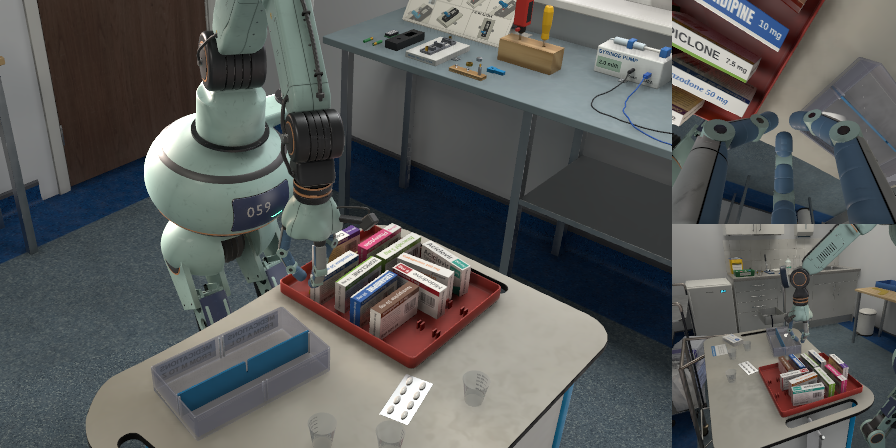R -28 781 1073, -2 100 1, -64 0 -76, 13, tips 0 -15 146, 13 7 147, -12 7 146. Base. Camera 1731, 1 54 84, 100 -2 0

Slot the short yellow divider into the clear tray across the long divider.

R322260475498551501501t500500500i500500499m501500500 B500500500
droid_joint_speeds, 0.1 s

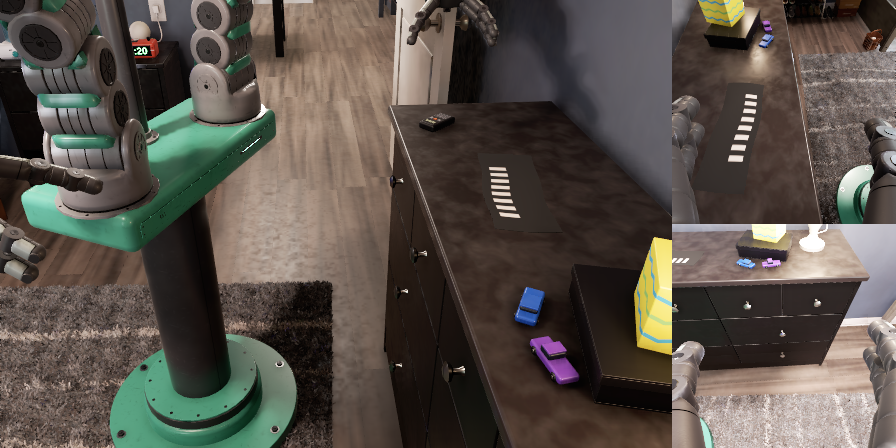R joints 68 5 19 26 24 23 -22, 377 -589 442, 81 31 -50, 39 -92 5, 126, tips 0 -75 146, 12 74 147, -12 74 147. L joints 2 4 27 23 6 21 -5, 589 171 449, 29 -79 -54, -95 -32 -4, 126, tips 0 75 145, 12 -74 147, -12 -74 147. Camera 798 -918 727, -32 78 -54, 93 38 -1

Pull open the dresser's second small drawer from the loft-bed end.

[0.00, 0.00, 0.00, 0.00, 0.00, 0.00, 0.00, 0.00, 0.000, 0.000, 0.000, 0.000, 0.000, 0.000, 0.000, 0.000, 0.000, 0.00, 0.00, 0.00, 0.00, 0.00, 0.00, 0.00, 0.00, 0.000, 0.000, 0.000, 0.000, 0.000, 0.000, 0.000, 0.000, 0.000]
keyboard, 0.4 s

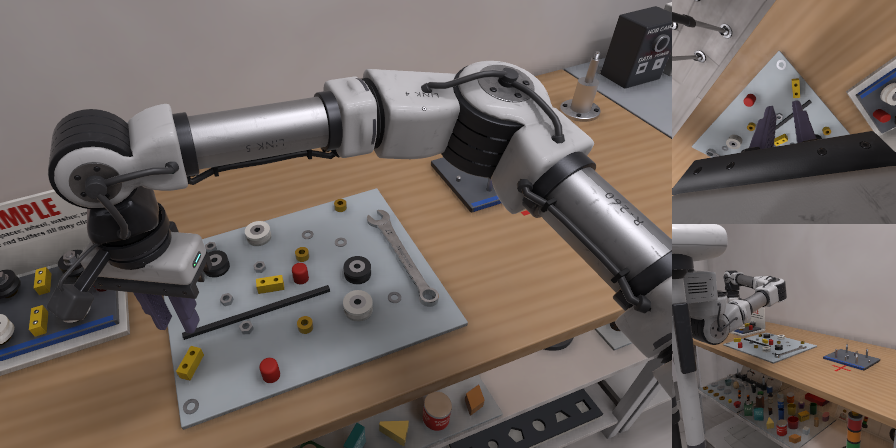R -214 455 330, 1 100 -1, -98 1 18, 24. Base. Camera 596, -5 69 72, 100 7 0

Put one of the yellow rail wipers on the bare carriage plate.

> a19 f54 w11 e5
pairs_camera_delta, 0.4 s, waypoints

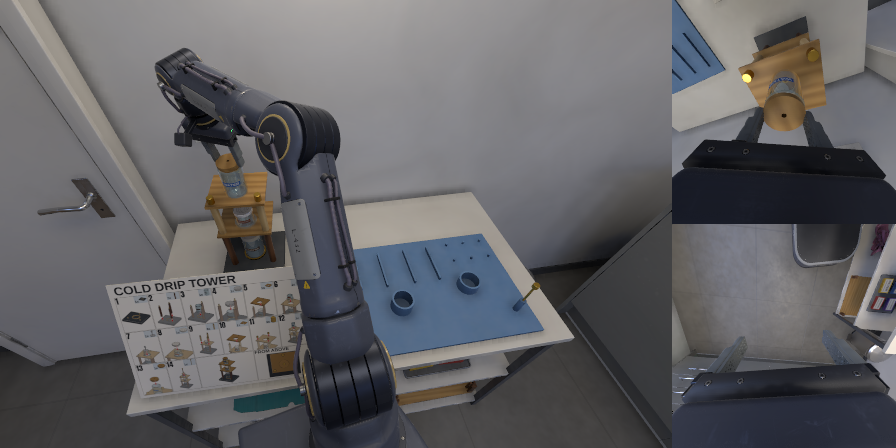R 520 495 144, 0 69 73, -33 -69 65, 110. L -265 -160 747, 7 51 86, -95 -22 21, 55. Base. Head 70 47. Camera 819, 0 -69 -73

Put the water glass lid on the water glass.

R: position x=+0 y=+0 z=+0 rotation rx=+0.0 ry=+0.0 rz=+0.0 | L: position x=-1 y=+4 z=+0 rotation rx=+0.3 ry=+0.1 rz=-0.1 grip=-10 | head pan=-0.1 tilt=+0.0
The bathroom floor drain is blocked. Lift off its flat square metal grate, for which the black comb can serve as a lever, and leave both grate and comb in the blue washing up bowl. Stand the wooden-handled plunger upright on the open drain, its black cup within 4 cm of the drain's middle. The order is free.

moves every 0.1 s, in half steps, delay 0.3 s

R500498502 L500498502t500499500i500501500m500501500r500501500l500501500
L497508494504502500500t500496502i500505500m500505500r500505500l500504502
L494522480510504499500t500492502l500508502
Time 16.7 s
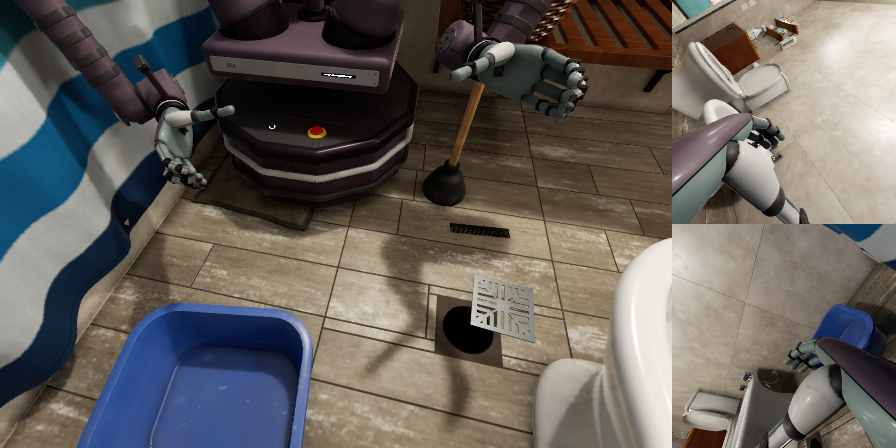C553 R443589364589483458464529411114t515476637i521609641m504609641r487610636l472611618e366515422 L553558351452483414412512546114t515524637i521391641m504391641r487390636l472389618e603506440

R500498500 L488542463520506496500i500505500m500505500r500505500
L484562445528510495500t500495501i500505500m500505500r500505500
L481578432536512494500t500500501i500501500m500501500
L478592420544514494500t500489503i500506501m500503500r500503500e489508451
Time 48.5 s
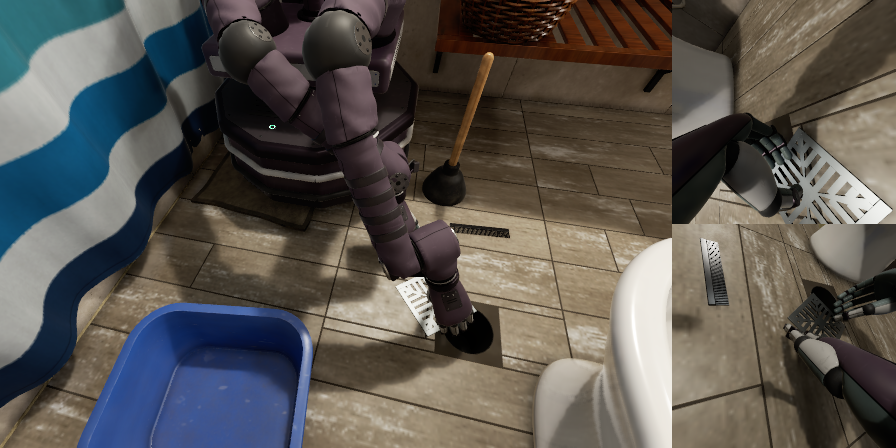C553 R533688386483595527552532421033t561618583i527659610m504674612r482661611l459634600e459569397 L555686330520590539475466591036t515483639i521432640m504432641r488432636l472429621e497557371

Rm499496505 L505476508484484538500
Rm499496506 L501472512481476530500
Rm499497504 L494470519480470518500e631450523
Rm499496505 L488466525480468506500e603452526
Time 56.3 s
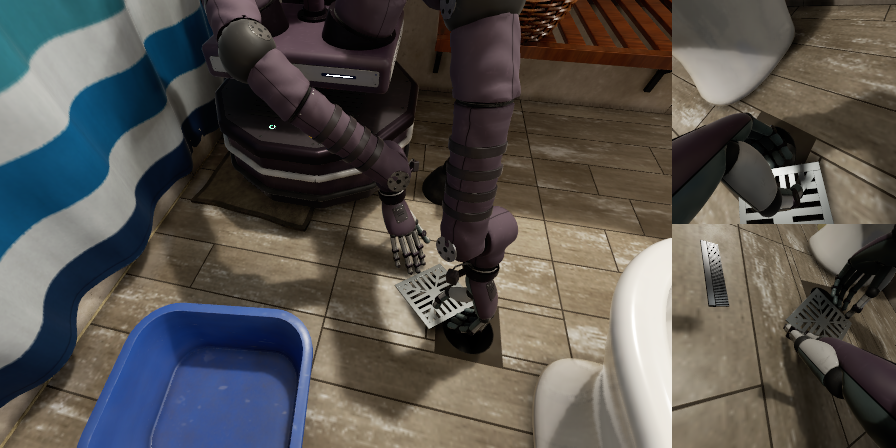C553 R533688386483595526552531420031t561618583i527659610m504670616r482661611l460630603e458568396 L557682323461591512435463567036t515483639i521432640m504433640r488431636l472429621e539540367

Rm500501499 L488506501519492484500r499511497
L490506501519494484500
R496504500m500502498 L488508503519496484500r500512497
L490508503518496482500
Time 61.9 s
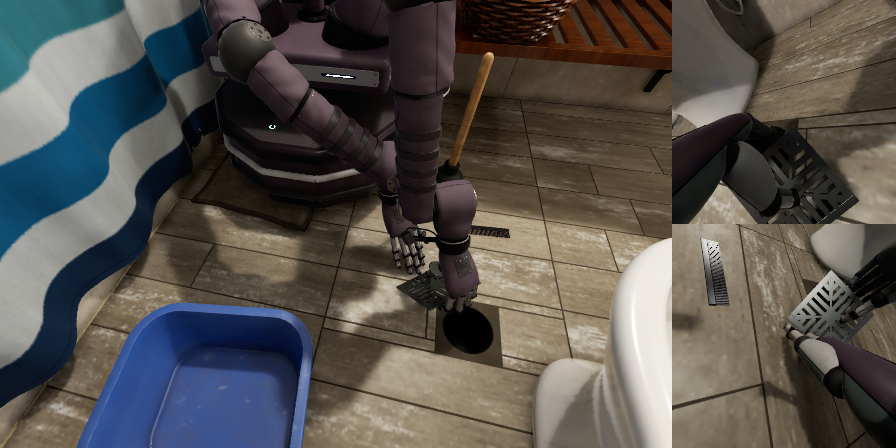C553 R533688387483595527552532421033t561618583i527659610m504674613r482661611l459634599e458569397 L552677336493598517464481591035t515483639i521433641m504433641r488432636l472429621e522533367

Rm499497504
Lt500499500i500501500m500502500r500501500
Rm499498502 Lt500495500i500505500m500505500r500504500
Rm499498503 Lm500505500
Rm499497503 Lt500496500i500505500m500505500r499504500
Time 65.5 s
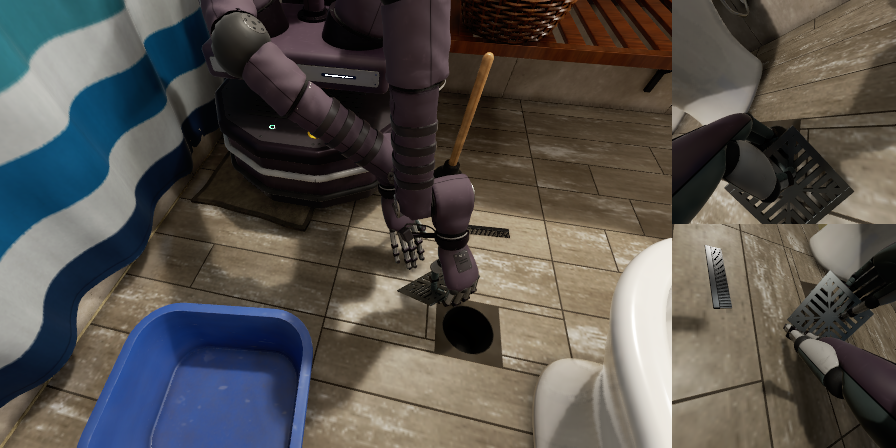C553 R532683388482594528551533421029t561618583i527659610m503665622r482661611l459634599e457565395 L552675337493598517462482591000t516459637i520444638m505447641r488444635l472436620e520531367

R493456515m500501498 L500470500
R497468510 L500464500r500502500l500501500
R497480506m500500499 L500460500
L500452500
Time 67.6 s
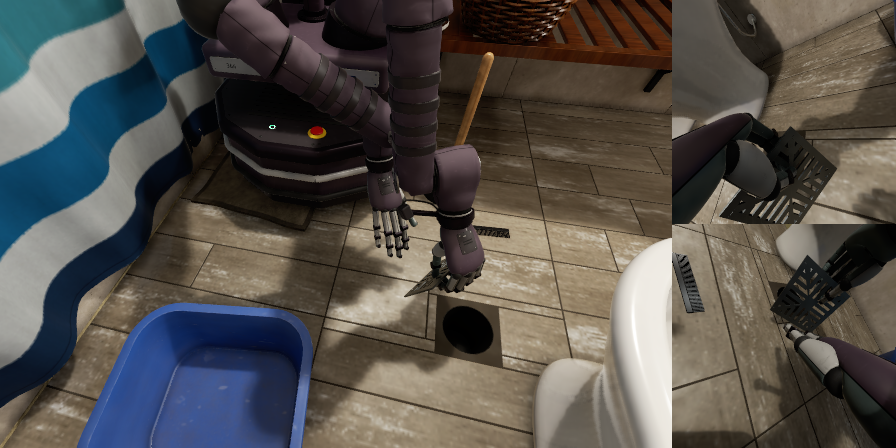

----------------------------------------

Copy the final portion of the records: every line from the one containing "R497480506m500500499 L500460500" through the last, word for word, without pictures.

R497480506m500500499 L500460500
L500452500
Time 67.6 s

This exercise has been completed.